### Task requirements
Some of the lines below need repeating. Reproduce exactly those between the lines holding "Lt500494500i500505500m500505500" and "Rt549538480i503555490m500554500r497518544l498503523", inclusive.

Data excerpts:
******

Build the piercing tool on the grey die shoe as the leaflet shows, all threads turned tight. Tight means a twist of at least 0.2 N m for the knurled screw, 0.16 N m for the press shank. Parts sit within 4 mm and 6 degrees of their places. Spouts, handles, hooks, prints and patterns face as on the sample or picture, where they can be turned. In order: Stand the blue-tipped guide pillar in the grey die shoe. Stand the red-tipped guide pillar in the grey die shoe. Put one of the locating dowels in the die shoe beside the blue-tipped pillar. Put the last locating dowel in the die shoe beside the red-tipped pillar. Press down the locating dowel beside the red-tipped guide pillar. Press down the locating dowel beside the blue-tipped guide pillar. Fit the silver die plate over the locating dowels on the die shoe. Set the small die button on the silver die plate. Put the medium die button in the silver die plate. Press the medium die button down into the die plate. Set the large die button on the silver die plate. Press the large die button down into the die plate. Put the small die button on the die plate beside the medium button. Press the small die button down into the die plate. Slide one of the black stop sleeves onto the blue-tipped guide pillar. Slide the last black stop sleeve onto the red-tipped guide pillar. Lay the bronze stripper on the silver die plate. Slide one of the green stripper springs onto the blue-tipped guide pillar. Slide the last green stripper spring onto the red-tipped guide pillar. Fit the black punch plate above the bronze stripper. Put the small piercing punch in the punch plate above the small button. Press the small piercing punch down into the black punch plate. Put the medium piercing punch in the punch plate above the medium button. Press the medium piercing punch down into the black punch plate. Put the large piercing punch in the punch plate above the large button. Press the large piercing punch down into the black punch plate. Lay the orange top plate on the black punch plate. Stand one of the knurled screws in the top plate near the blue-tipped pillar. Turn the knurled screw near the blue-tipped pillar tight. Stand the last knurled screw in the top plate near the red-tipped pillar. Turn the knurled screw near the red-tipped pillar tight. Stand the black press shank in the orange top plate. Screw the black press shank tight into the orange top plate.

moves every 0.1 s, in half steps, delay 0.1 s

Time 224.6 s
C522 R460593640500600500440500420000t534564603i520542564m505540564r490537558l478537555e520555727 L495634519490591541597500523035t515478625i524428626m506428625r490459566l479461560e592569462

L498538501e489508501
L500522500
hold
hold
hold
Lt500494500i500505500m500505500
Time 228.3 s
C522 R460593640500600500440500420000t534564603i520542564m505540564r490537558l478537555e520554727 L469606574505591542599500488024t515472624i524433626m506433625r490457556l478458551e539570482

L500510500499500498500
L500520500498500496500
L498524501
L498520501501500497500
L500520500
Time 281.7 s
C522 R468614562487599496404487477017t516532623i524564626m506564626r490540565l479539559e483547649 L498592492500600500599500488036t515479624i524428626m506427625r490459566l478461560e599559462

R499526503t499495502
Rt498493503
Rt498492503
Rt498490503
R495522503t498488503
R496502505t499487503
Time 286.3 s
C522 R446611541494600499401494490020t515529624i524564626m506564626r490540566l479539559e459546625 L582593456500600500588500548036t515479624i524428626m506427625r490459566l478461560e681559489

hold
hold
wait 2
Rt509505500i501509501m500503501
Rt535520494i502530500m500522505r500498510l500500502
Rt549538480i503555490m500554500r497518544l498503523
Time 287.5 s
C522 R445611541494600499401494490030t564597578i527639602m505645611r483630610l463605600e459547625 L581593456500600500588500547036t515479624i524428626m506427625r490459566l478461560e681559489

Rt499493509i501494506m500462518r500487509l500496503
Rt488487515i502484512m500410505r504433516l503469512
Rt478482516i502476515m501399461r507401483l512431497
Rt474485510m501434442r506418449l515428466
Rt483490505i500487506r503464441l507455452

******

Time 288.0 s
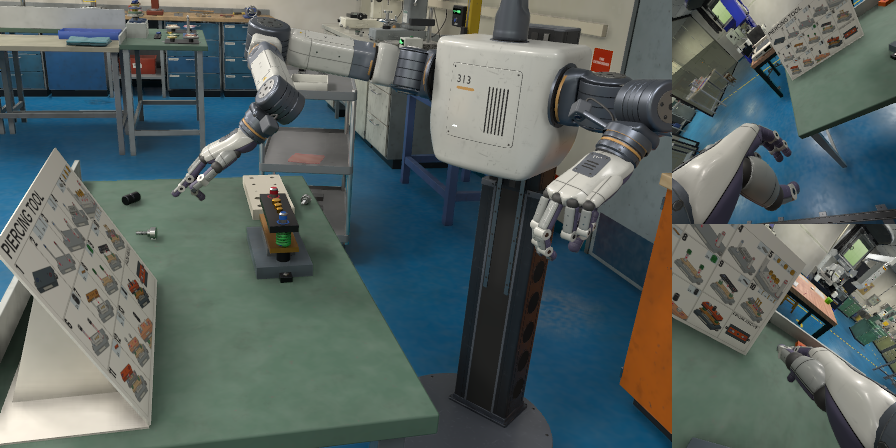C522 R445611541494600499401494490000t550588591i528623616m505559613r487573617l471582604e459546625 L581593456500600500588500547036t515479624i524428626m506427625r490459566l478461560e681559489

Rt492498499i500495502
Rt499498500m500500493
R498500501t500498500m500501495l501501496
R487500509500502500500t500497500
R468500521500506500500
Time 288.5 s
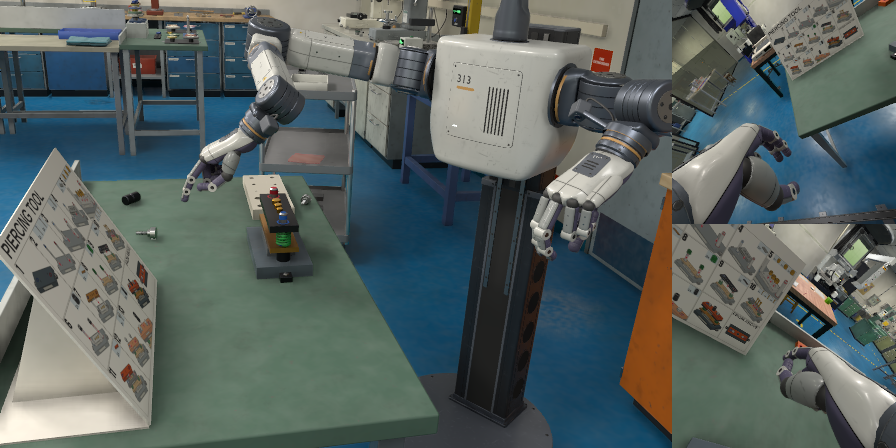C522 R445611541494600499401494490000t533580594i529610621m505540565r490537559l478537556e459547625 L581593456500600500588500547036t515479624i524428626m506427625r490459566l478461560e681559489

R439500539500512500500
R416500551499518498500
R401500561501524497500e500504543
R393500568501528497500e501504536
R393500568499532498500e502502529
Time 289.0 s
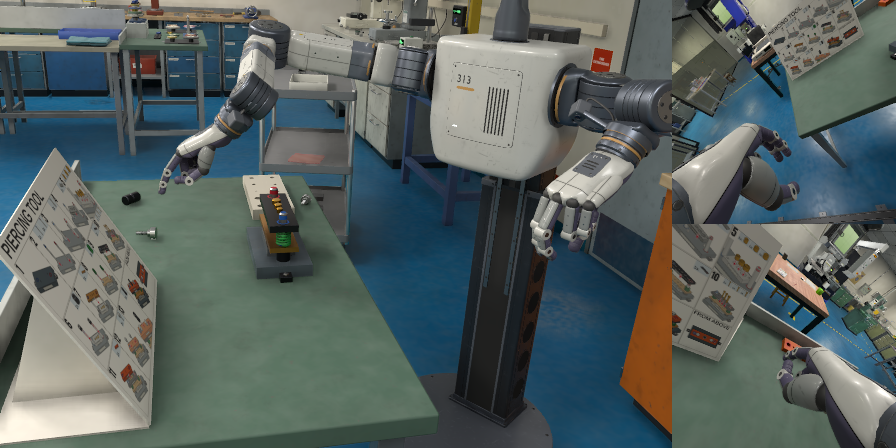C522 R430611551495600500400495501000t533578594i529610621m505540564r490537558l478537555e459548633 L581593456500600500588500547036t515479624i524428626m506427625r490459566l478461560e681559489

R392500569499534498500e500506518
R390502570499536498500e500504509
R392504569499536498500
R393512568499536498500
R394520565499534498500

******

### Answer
Lt500494500i500505500m500505500
Time 228.3 s
C522 R460593640500600500440500420000t534564603i520542564m505540564r490537558l478537555e520554727 L469606574505591542599500488024t515472624i524433626m506433625r490457556l478458551e539570482

L500510500499500498500
L500520500498500496500
L498524501
L498520501501500497500
L500520500
Time 281.7 s
C522 R468614562487599496404487477017t516532623i524564626m506564626r490540565l479539559e483547649 L498592492500600500599500488036t515479624i524428626m506427625r490459566l478461560e599559462

R499526503t499495502
Rt498493503
Rt498492503
Rt498490503
R495522503t498488503
R496502505t499487503
Time 286.3 s
C522 R446611541494600499401494490020t515529624i524564626m506564626r490540566l479539559e459546625 L582593456500600500588500548036t515479624i524428626m506427625r490459566l478461560e681559489

hold
hold
wait 2
Rt509505500i501509501m500503501
Rt535520494i502530500m500522505r500498510l500500502
Rt549538480i503555490m500554500r497518544l498503523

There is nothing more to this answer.